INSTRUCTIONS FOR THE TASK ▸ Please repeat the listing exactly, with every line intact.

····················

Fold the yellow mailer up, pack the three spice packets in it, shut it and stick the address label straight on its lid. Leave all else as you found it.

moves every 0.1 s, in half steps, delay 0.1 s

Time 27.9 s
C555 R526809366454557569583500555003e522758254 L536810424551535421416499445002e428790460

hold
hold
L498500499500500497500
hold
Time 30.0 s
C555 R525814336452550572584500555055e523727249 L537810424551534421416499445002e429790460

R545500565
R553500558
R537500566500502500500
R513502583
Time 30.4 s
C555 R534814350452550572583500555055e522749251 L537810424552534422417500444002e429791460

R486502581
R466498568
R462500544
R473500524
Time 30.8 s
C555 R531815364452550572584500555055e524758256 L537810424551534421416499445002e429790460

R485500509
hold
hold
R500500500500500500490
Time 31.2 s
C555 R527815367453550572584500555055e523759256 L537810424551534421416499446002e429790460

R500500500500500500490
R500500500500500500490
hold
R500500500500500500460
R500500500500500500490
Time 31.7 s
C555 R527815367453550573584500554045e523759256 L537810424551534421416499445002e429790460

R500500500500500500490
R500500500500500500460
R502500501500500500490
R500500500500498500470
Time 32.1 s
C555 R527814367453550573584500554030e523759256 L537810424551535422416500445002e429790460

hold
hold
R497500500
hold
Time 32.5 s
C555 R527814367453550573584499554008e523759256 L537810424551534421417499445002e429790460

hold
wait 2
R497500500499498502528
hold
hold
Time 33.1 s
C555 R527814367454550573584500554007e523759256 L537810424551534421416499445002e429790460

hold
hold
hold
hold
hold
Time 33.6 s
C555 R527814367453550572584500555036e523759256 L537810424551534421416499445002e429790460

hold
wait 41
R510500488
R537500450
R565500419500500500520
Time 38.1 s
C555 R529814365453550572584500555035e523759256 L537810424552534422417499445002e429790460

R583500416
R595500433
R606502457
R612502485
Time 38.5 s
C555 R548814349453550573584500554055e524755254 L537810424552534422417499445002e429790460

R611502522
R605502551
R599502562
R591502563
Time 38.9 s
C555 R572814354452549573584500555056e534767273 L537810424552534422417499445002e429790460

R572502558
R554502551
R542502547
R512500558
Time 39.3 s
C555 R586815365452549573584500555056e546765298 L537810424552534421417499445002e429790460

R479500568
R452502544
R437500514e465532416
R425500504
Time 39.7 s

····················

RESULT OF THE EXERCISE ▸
Fold the yellow mailer up, pack the three spice packets in it, shut it and stick the address label straight on its lid. Leave all else as you found it.

moves every 0.1 s, in half steps, delay 0.1 s

Time 27.9 s
C555 R526809366454557569583500555003e522758254 L536810424551535421416499445002e428790460

hold
hold
L498500499500500497500
hold
Time 30.0 s
C555 R525814336452550572584500555055e523727249 L537810424551534421416499445002e429790460

R545500565
R553500558
R537500566500502500500
R513502583
Time 30.4 s
C555 R534814350452550572583500555055e522749251 L537810424552534422417500444002e429791460

R486502581
R466498568
R462500544
R473500524
Time 30.8 s
C555 R531815364452550572584500555055e524758256 L537810424551534421416499445002e429790460

R485500509
hold
hold
R500500500500500500490
Time 31.2 s
C555 R527815367453550572584500555055e523759256 L537810424551534421416499446002e429790460

R500500500500500500490
R500500500500500500490
hold
R500500500500500500460
R500500500500500500490
Time 31.7 s
C555 R527815367453550573584500554045e523759256 L537810424551534421416499445002e429790460

R500500500500500500490
R500500500500500500460
R502500501500500500490
R500500500500498500470
Time 32.1 s
C555 R527814367453550573584500554030e523759256 L537810424551535422416500445002e429790460

hold
hold
R497500500
hold
Time 32.5 s
C555 R527814367453550573584499554008e523759256 L537810424551534421417499445002e429790460

hold
wait 2
R497500500499498502528
hold
hold
Time 33.1 s
C555 R527814367454550573584500554007e523759256 L537810424551534421416499445002e429790460

hold
hold
hold
hold
hold
Time 33.6 s
C555 R527814367453550572584500555036e523759256 L537810424551534421416499445002e429790460

hold
wait 41
R510500488
R537500450
R565500419500500500520
Time 38.1 s
C555 R529814365453550572584500555035e523759256 L537810424552534422417499445002e429790460

R583500416
R595500433
R606502457
R612502485
Time 38.5 s
C555 R548814349453550573584500554055e524755254 L537810424552534422417499445002e429790460

R611502522
R605502551
R599502562
R591502563
Time 38.9 s
C555 R572814354452549573584500555056e534767273 L537810424552534422417499445002e429790460

R572502558
R554502551
R542502547
R512500558
Time 39.3 s
C555 R586815365452549573584500555056e546765298 L537810424552534421417499445002e429790460

R479500568
R452502544
R437500514e465532416
R425500504
Time 39.7 s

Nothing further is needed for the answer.